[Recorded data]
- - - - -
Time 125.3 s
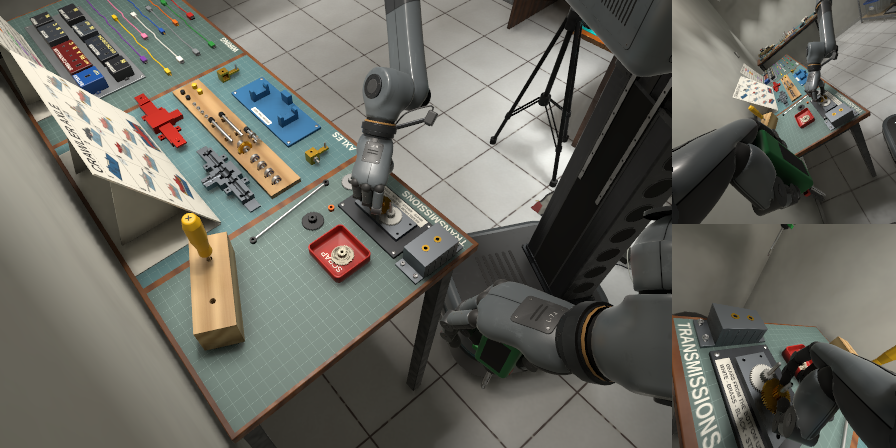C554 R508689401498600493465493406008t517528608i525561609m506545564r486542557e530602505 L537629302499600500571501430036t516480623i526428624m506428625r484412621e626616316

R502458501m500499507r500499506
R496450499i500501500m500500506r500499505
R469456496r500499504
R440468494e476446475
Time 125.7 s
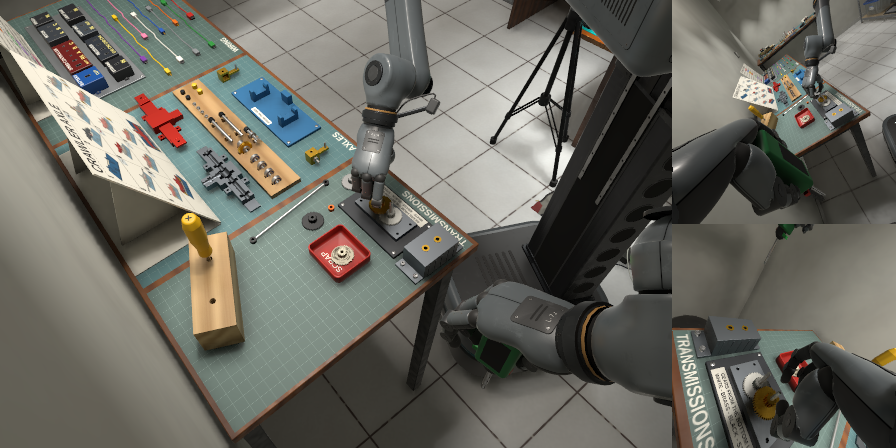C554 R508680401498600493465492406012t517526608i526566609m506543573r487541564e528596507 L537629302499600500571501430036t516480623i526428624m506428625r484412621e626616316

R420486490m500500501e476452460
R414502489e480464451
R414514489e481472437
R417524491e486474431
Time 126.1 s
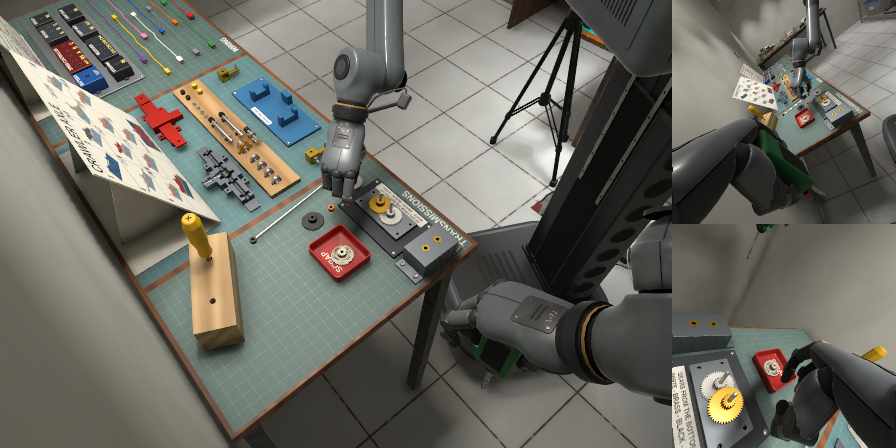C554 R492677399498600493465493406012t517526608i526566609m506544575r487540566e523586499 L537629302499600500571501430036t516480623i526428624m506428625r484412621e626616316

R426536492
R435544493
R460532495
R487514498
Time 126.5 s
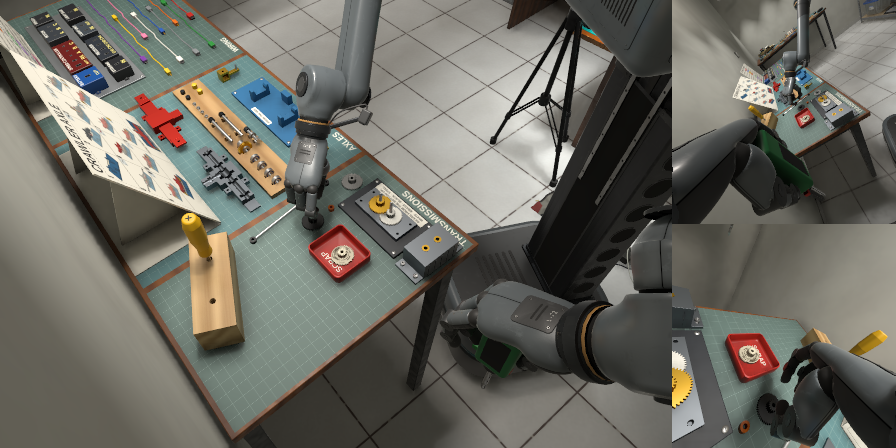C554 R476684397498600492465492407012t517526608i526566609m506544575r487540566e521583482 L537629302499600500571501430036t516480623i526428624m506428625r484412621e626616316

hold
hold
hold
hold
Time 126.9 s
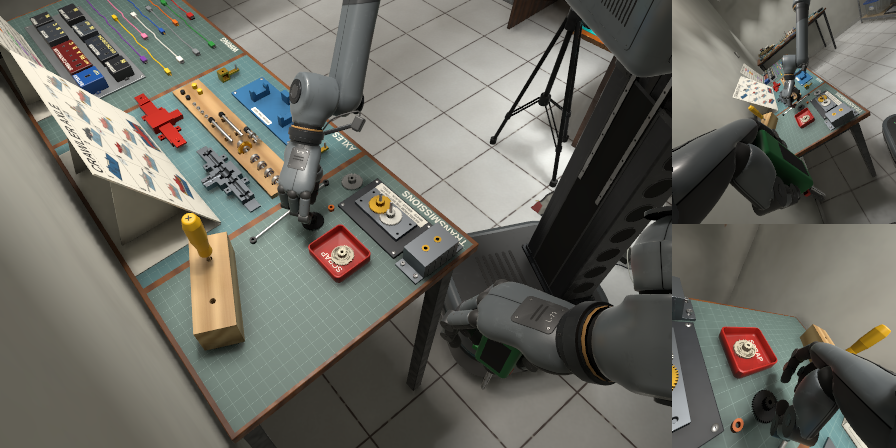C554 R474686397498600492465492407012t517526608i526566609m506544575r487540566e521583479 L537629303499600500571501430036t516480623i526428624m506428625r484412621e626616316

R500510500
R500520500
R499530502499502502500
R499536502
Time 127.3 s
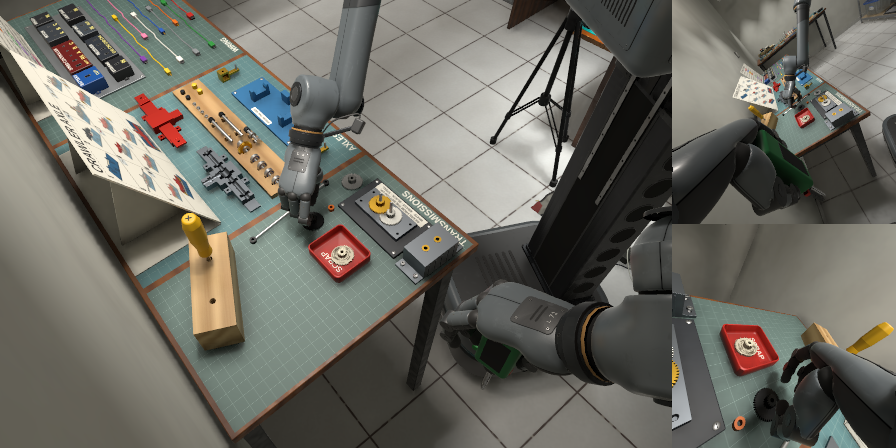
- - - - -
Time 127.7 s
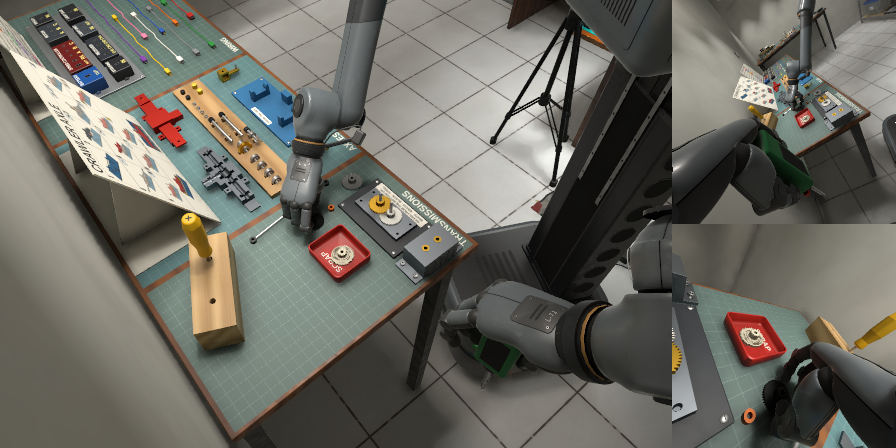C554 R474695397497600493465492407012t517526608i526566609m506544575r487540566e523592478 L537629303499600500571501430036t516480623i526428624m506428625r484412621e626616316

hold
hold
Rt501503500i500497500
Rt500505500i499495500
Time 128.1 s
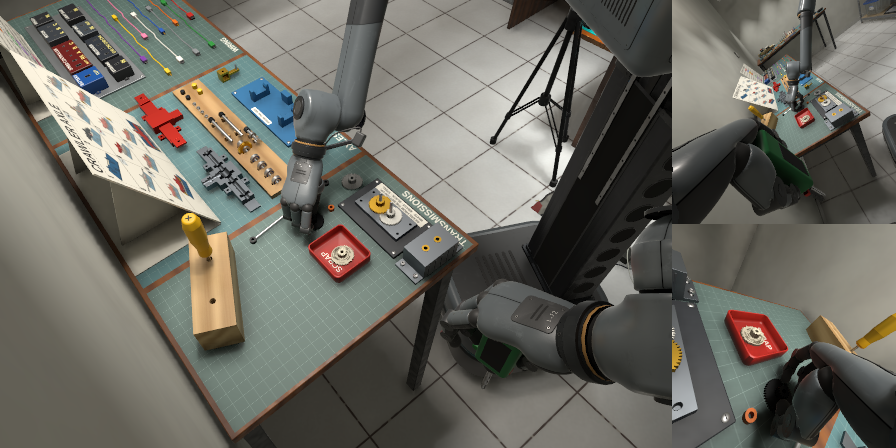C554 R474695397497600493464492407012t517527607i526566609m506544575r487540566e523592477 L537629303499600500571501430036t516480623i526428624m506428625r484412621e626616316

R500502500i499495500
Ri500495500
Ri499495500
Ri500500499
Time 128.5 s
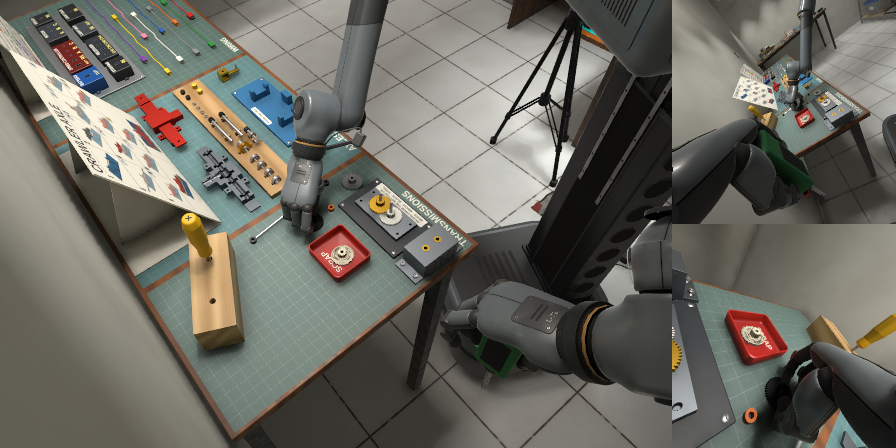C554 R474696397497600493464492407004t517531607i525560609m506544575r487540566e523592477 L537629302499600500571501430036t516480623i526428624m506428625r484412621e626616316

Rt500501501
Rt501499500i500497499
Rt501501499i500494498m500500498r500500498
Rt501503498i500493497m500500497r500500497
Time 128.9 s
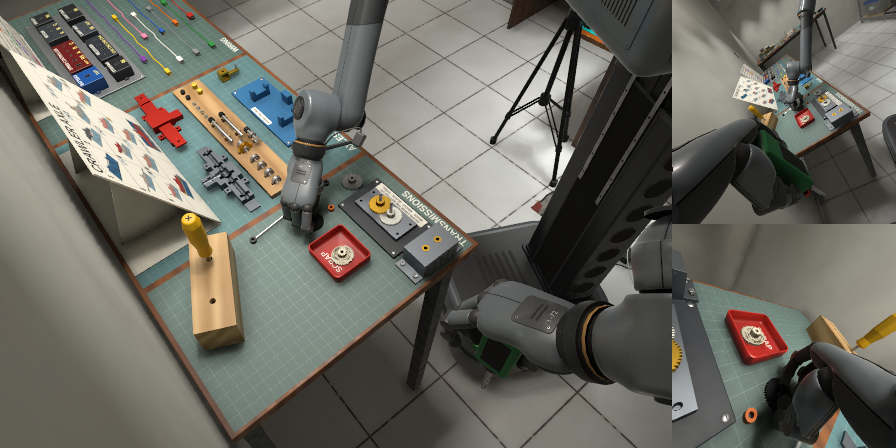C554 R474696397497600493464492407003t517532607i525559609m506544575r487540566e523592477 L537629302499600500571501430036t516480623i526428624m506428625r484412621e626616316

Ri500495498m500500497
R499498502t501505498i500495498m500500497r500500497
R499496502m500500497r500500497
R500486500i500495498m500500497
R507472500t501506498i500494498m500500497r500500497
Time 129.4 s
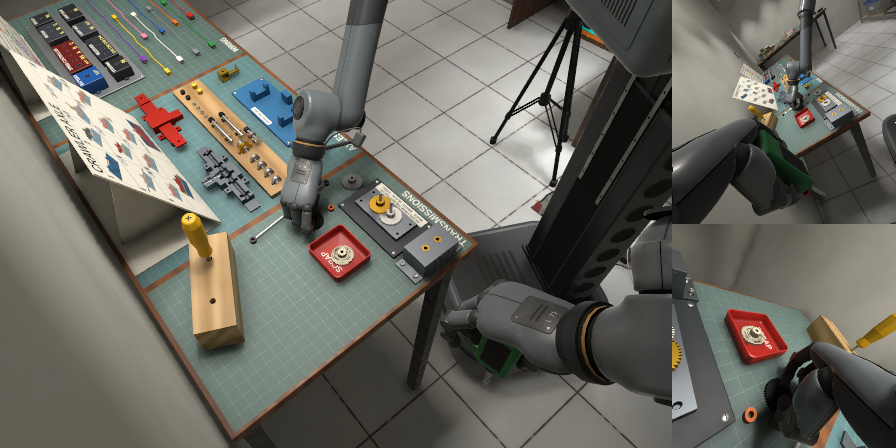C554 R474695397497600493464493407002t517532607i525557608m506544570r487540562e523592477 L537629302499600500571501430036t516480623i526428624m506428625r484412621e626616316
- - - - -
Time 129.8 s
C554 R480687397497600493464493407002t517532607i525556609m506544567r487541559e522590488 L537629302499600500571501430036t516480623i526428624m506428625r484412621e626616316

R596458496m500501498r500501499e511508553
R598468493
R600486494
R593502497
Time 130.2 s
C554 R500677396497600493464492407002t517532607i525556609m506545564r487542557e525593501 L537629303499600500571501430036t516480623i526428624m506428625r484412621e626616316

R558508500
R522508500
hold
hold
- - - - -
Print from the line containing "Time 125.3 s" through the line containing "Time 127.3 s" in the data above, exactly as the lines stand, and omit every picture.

Time 125.3 s
C554 R508689401498600493465493406008t517528608i525561609m506545564r486542557e530602505 L537629302499600500571501430036t516480623i526428624m506428625r484412621e626616316

R502458501m500499507r500499506
R496450499i500501500m500500506r500499505
R469456496r500499504
R440468494e476446475
Time 125.7 s
C554 R508680401498600493465492406012t517526608i526566609m506543573r487541564e528596507 L537629302499600500571501430036t516480623i526428624m506428625r484412621e626616316

R420486490m500500501e476452460
R414502489e480464451
R414514489e481472437
R417524491e486474431
Time 126.1 s
C554 R492677399498600493465493406012t517526608i526566609m506544575r487540566e523586499 L537629302499600500571501430036t516480623i526428624m506428625r484412621e626616316

R426536492
R435544493
R460532495
R487514498
Time 126.5 s
C554 R476684397498600492465492407012t517526608i526566609m506544575r487540566e521583482 L537629302499600500571501430036t516480623i526428624m506428625r484412621e626616316

hold
hold
hold
hold
Time 126.9 s
C554 R474686397498600492465492407012t517526608i526566609m506544575r487540566e521583479 L537629303499600500571501430036t516480623i526428624m506428625r484412621e626616316

R500510500
R500520500
R499530502499502502500
R499536502
Time 127.3 s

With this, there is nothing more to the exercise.